As absurd as the situation was, Tommy knew it would do no good to argue further, so he rose from the bench and Adelina did the same. They followed the old man back out into the street, the skyline blackened deeper than when they’d gone in. Tommy turned to the old man.
“Look at that.” He pointed at the smoke rising thickly in the distance. “With the troops you’ve mustered, why aren’t you out there taking on the mob?”
The old man snapped his crooked back straight. “We’re waiting on General Sanford’s orders.”
“That gall you?” Tommy asked, needling him. “It would gall me to be held back.”
The old man swallowed his words and said nothing.
Tommy shook his head and pulled Adelina away some yards, back down Seventh Avenue. “This reeks of politics,” he said.

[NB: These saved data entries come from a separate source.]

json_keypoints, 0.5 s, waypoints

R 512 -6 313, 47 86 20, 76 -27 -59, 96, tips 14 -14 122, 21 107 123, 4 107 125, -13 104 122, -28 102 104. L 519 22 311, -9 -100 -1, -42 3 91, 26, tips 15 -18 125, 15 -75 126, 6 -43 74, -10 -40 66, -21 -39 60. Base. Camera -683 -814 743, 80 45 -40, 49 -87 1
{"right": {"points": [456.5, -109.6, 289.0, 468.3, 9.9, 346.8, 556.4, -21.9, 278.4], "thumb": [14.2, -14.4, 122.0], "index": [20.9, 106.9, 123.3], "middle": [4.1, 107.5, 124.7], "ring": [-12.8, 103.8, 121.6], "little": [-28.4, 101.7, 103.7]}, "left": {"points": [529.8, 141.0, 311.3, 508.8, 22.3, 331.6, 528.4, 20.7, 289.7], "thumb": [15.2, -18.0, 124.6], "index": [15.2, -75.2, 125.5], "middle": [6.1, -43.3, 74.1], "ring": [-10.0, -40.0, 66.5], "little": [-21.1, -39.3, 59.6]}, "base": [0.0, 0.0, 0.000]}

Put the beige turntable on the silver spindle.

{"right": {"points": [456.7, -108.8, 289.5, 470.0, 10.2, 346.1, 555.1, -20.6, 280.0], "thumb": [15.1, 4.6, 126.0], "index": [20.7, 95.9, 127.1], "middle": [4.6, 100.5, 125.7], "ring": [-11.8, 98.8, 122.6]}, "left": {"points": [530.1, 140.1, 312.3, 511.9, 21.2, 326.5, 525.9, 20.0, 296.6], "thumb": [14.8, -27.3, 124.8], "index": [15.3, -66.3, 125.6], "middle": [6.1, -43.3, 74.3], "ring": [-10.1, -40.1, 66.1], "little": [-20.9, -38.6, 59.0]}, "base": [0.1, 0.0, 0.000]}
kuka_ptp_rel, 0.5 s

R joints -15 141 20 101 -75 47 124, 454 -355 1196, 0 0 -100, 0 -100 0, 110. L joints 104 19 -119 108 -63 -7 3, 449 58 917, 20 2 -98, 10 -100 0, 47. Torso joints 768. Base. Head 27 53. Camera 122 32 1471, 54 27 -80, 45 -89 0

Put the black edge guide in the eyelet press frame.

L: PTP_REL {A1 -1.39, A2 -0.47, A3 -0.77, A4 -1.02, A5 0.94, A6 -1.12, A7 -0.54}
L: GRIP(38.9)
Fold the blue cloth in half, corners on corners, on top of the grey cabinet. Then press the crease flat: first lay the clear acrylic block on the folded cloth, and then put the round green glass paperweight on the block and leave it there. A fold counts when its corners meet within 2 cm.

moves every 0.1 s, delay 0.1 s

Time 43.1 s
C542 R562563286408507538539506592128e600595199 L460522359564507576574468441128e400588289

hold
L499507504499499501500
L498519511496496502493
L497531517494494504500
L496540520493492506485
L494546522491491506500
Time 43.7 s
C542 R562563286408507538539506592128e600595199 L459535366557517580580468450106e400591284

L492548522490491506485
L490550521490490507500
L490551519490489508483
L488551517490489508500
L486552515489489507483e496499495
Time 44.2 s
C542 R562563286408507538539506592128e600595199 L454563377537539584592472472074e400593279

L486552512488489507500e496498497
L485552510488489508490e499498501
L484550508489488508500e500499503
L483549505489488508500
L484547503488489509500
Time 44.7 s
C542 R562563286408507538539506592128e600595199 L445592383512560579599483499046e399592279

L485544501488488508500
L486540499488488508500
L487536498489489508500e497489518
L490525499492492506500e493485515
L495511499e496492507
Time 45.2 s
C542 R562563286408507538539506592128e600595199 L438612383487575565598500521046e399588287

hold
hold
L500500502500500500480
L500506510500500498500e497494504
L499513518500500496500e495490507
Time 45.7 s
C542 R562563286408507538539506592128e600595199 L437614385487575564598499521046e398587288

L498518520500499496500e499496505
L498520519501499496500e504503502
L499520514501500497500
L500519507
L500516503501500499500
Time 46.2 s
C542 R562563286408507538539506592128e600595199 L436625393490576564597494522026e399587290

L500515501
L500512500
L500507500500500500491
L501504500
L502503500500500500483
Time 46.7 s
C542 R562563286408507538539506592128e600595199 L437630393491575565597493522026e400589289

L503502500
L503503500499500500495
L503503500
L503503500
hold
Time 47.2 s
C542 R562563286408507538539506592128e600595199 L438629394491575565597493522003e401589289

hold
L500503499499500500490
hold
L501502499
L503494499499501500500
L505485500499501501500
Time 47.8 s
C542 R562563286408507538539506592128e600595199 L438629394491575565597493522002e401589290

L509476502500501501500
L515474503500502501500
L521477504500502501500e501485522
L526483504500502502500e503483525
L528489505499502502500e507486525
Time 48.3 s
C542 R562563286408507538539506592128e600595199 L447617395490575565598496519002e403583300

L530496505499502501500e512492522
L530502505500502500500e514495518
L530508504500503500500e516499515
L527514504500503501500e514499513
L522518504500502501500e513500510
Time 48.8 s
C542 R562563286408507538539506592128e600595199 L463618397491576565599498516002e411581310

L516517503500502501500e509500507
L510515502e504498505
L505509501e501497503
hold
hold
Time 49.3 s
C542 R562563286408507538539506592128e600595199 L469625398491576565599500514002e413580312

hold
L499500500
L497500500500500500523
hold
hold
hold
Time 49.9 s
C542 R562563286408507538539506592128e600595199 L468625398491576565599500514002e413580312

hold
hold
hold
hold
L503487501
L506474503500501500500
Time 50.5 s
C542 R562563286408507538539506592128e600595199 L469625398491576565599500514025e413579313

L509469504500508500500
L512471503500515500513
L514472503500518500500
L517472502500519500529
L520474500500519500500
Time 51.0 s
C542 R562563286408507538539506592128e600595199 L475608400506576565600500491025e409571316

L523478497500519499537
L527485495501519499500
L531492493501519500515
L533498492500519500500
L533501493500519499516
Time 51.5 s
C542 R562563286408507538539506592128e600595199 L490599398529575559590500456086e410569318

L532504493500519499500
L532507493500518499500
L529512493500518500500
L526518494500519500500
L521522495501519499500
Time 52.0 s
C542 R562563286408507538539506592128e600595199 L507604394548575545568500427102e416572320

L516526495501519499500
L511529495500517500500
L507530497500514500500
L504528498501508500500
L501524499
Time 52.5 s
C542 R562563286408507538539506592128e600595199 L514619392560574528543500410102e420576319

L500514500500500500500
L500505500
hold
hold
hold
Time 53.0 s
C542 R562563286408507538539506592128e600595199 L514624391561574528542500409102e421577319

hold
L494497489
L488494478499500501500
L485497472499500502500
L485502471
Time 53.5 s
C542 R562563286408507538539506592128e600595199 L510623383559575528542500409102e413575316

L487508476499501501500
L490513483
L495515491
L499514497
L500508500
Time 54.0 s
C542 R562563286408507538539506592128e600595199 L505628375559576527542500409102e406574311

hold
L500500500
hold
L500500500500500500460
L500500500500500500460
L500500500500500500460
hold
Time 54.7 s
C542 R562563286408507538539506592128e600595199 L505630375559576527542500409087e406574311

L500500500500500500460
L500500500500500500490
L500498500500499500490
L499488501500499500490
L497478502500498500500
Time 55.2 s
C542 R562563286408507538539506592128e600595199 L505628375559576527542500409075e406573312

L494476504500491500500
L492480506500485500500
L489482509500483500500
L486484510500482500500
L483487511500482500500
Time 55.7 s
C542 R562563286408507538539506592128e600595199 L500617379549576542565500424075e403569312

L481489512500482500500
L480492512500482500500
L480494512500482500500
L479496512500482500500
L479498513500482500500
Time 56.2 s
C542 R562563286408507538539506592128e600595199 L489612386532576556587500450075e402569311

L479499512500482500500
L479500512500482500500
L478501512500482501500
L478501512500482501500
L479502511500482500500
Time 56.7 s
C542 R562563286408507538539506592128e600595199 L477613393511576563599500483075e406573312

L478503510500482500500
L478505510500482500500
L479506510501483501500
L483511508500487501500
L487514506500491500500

“What do you mean?” Adelina asked.
“Sanford’s a Democrat, and he reports to Governor Seymour, who is also a Democrat.”
“So?”
“There’s a good chance the Democrats see this riot working in their favor against Lincoln and the war. If they can stop the draft, they have a better chance of forcing Lincoln to make peace.”
“You’re saying they want this?”
“I’m saying Sanford has put down riots in this city before, so why not now? He has no reason to hold his troops back, and yet he’s in there with his volunteers doing nothing.” But now they were back on the street, and he still had to get Adelina to safety. “I think we should proceed to the ferry at Christopher Street,” he said. “That will take you to Hoboken.”
“Very well,” she said. “But I feel you still mean to leave me.”